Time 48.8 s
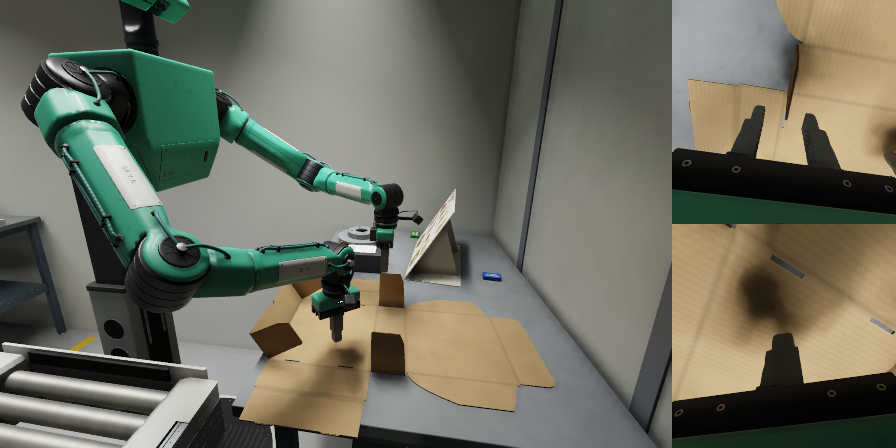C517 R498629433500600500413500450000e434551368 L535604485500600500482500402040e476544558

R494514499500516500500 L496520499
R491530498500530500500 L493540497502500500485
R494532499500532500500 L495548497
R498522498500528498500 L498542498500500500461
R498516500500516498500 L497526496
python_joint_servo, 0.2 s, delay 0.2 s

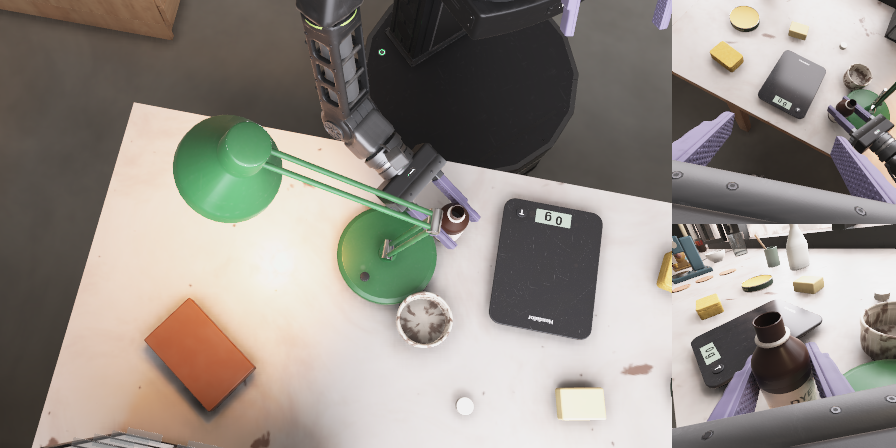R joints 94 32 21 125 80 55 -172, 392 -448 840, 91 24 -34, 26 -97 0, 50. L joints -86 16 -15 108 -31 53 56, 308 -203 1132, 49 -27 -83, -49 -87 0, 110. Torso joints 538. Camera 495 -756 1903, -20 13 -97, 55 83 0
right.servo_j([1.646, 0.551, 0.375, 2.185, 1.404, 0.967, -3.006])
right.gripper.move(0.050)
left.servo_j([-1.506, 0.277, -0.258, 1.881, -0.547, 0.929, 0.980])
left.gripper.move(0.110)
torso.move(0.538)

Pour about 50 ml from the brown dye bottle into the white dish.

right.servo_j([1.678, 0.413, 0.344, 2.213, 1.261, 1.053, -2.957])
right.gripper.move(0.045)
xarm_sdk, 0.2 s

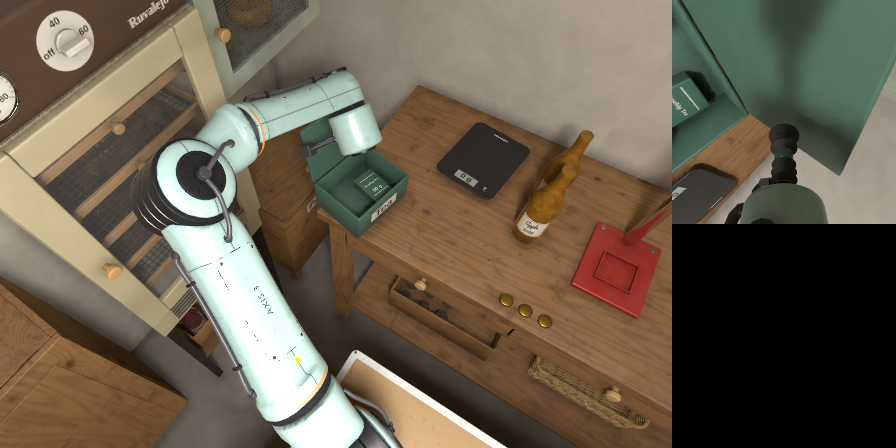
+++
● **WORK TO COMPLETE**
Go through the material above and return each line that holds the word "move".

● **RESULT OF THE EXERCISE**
right.gripper.move(0.050)
left.gripper.move(0.110)
torso.move(0.538)
right.gripper.move(0.045)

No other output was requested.